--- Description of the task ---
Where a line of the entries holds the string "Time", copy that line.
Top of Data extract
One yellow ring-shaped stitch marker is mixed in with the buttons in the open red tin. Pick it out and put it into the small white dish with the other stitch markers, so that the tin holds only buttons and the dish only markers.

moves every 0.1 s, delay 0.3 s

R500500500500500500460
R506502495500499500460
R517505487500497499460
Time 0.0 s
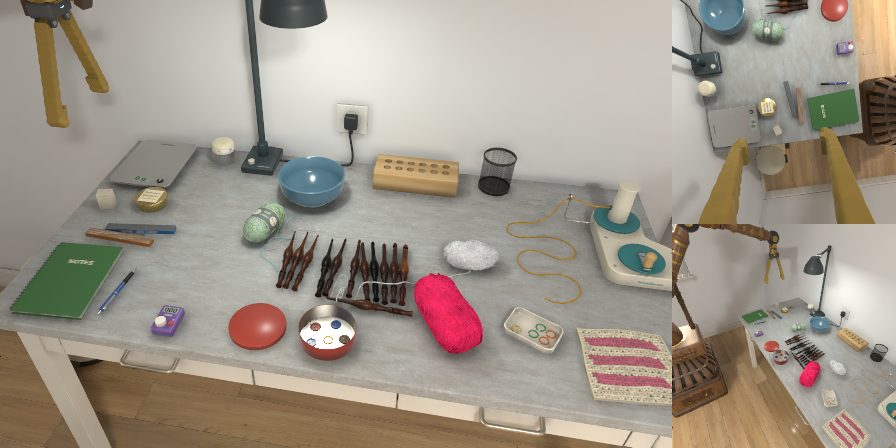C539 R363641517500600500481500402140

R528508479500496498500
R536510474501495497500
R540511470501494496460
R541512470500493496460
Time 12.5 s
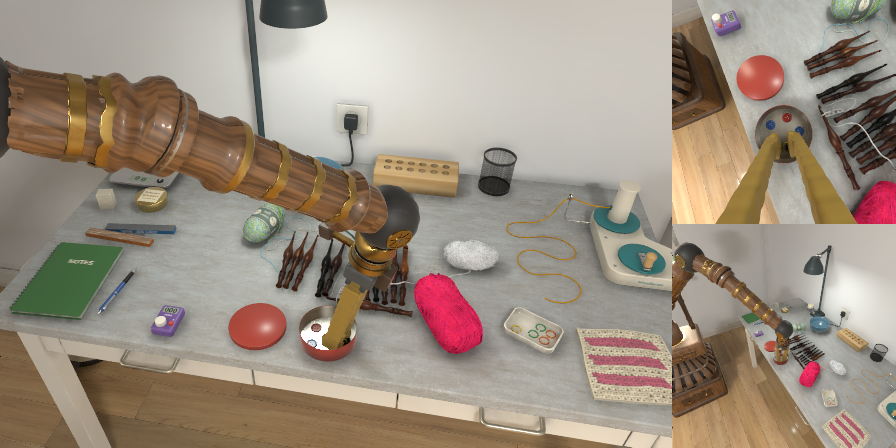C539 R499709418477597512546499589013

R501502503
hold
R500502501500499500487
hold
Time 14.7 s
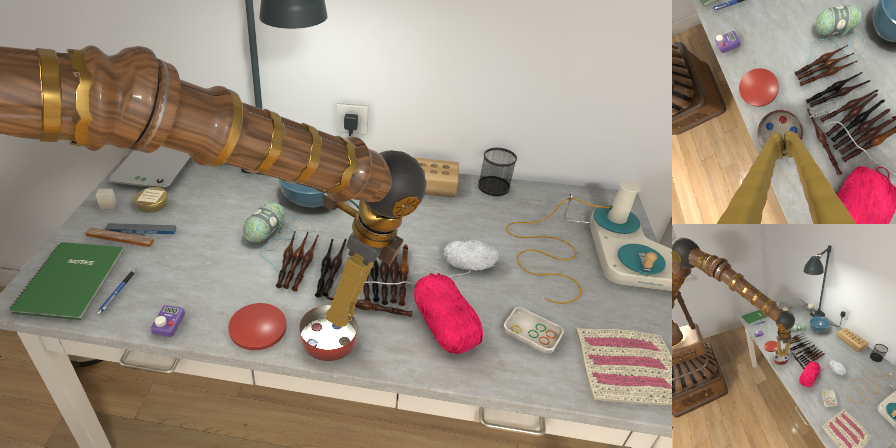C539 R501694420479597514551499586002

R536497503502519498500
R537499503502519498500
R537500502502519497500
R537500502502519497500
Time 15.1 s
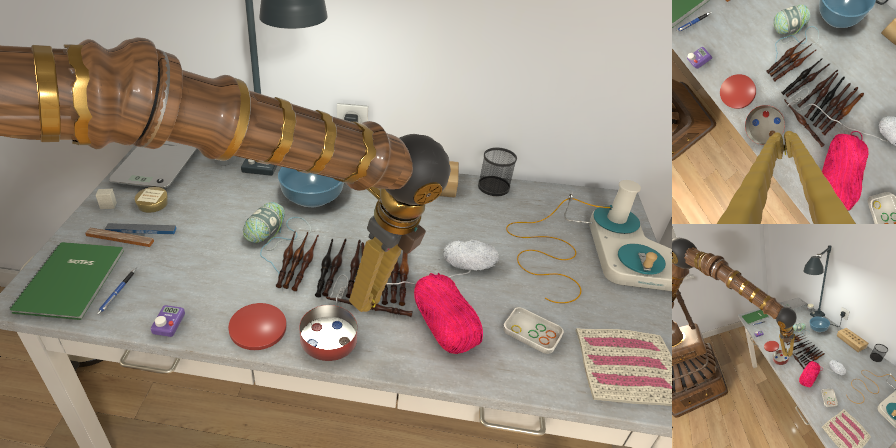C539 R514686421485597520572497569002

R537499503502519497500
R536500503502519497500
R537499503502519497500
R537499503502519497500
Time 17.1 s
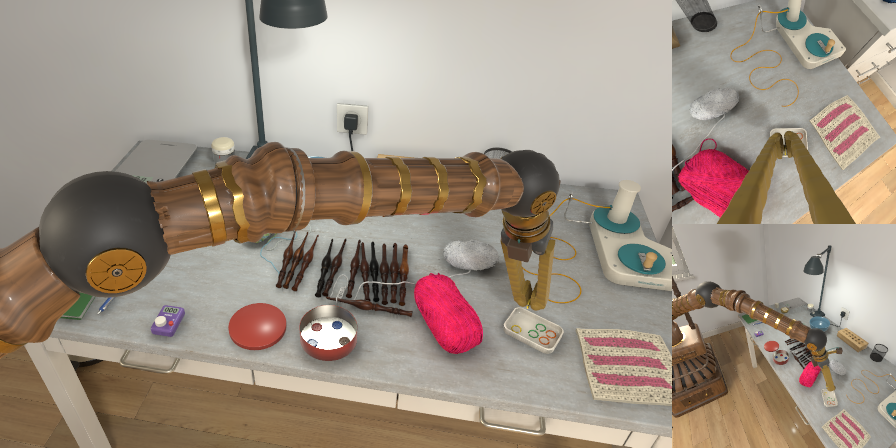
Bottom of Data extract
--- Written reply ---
Time 0.0 s
Time 12.5 s
Time 14.7 s
Time 15.1 s
Time 17.1 s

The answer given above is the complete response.